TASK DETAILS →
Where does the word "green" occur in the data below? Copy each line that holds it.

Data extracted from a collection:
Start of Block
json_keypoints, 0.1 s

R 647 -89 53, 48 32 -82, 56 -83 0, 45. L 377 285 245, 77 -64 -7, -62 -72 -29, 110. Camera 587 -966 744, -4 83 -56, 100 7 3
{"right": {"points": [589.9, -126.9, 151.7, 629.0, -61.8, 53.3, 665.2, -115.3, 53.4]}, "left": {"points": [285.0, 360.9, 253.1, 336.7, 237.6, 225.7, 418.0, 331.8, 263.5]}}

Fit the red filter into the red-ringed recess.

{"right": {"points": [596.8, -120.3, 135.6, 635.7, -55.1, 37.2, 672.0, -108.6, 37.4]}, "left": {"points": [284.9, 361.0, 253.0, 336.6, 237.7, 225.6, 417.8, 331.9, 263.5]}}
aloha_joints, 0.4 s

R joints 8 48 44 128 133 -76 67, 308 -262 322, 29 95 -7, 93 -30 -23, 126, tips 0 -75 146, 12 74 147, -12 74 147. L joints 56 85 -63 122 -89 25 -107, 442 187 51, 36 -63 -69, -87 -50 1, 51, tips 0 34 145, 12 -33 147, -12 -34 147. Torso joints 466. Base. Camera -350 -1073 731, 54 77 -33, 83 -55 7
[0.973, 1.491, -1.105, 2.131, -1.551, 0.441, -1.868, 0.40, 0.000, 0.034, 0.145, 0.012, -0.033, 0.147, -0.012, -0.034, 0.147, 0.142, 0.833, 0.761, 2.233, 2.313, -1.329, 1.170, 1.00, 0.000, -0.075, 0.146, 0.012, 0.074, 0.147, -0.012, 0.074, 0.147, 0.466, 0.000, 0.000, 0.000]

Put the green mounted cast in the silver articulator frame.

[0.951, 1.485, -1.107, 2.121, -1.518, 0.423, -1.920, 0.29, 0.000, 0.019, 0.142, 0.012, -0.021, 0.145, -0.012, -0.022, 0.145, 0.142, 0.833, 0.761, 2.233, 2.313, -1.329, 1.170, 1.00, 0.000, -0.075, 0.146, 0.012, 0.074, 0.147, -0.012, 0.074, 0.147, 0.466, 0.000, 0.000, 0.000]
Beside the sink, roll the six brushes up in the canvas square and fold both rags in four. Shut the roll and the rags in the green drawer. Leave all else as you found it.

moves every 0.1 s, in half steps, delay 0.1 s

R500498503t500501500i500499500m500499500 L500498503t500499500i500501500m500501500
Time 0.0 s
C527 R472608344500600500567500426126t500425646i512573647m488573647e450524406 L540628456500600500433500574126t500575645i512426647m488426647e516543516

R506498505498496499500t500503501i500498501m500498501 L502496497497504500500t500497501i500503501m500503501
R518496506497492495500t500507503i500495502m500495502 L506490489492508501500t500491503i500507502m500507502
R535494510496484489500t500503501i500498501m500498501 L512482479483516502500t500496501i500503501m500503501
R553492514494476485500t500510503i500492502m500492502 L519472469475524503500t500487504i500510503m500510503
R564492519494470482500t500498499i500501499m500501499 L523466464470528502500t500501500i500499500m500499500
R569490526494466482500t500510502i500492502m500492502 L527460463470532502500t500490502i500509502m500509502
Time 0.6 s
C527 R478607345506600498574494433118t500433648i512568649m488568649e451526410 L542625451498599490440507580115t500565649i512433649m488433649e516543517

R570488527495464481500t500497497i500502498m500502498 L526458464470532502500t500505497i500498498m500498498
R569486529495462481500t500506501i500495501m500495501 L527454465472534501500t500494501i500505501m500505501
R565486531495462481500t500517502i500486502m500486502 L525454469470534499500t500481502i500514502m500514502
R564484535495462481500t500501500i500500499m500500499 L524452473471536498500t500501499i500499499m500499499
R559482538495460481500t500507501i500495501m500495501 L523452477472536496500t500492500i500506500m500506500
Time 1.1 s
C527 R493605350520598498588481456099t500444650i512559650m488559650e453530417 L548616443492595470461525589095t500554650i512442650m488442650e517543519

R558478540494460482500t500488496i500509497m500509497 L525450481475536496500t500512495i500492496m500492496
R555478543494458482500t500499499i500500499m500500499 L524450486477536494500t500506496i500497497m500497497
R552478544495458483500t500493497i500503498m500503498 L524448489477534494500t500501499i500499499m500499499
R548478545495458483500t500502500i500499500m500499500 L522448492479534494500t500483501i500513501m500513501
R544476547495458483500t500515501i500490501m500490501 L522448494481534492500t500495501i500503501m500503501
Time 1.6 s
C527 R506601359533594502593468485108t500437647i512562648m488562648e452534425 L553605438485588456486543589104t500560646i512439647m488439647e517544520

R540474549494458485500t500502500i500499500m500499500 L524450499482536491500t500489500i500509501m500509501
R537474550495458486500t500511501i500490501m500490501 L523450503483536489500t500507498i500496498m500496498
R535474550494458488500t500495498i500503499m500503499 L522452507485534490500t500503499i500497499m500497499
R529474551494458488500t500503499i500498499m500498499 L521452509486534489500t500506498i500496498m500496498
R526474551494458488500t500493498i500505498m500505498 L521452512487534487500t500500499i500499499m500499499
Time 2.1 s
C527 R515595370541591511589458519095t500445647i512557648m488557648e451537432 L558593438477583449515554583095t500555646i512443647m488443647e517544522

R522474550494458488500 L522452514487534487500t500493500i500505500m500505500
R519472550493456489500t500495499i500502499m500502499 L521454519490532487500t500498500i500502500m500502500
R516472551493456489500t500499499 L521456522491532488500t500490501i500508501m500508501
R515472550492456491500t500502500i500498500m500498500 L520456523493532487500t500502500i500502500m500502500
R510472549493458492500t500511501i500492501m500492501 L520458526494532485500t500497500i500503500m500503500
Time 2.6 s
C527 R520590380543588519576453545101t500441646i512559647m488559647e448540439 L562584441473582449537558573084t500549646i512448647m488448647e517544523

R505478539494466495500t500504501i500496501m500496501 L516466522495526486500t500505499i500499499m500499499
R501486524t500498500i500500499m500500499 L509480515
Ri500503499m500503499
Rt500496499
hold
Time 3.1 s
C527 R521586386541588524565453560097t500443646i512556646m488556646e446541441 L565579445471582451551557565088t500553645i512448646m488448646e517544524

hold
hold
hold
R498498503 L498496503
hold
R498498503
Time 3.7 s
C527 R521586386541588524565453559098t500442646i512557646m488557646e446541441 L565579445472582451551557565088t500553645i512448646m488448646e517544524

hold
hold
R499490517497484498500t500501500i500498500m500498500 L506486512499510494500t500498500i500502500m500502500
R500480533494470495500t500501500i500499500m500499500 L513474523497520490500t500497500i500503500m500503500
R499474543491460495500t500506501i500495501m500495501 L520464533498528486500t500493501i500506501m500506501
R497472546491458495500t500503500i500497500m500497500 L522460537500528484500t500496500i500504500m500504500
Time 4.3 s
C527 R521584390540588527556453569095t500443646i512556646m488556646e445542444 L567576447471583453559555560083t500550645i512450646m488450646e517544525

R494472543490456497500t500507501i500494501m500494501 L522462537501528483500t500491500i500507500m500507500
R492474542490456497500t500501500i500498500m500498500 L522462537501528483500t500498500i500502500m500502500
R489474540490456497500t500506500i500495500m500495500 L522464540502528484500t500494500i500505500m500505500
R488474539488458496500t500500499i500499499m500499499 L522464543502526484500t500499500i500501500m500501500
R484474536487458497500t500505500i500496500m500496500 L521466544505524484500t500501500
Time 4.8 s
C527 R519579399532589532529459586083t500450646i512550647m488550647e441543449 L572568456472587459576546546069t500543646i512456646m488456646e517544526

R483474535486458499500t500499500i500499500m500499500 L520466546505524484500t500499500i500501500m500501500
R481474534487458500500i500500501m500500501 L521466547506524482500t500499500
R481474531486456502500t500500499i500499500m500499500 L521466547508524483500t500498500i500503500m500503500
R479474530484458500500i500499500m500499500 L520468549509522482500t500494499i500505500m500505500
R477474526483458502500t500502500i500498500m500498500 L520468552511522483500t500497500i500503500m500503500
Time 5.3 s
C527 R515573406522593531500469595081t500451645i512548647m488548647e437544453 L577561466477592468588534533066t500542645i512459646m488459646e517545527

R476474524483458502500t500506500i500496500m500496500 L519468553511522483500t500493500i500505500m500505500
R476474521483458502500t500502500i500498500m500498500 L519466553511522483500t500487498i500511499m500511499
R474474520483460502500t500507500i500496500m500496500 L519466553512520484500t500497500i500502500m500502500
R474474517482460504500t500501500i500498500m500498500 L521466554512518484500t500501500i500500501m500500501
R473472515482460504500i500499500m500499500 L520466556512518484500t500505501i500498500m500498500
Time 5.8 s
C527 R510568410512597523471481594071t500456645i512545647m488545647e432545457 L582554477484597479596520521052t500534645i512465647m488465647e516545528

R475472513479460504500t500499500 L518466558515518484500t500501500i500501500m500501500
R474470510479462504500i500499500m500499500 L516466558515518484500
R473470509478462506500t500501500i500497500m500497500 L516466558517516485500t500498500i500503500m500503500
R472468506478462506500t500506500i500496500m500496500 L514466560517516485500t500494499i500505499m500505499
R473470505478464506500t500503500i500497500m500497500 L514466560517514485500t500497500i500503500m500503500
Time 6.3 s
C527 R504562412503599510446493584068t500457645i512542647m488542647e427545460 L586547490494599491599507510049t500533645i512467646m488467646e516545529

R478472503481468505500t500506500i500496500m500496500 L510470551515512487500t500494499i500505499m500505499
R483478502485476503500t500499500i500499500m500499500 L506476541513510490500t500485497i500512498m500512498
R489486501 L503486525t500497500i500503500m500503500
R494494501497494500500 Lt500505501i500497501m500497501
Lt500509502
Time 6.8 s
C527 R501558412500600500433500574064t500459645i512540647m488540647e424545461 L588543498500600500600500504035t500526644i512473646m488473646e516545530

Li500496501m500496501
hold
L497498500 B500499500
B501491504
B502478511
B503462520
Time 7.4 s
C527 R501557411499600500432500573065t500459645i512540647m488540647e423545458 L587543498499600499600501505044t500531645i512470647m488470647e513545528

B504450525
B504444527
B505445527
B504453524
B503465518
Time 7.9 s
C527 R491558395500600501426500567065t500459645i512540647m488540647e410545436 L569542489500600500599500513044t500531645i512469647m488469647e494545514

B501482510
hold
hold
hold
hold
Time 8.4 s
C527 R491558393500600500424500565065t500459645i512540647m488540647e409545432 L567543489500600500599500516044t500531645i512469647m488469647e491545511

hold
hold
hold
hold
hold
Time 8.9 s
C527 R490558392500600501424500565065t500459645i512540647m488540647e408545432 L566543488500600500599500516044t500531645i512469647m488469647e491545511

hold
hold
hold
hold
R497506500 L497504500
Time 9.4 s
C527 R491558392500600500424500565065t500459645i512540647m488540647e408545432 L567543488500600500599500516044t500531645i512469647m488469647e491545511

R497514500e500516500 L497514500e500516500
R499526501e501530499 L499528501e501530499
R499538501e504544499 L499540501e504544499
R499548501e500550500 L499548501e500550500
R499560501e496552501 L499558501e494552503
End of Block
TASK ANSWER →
Put the green mounted cast in the silver articulator frame.
Beside the sink, roll the six brushes up in the canvas square and fold both rags in four. Shut the roll and the rags in the green drawer. Leave all else as you found it.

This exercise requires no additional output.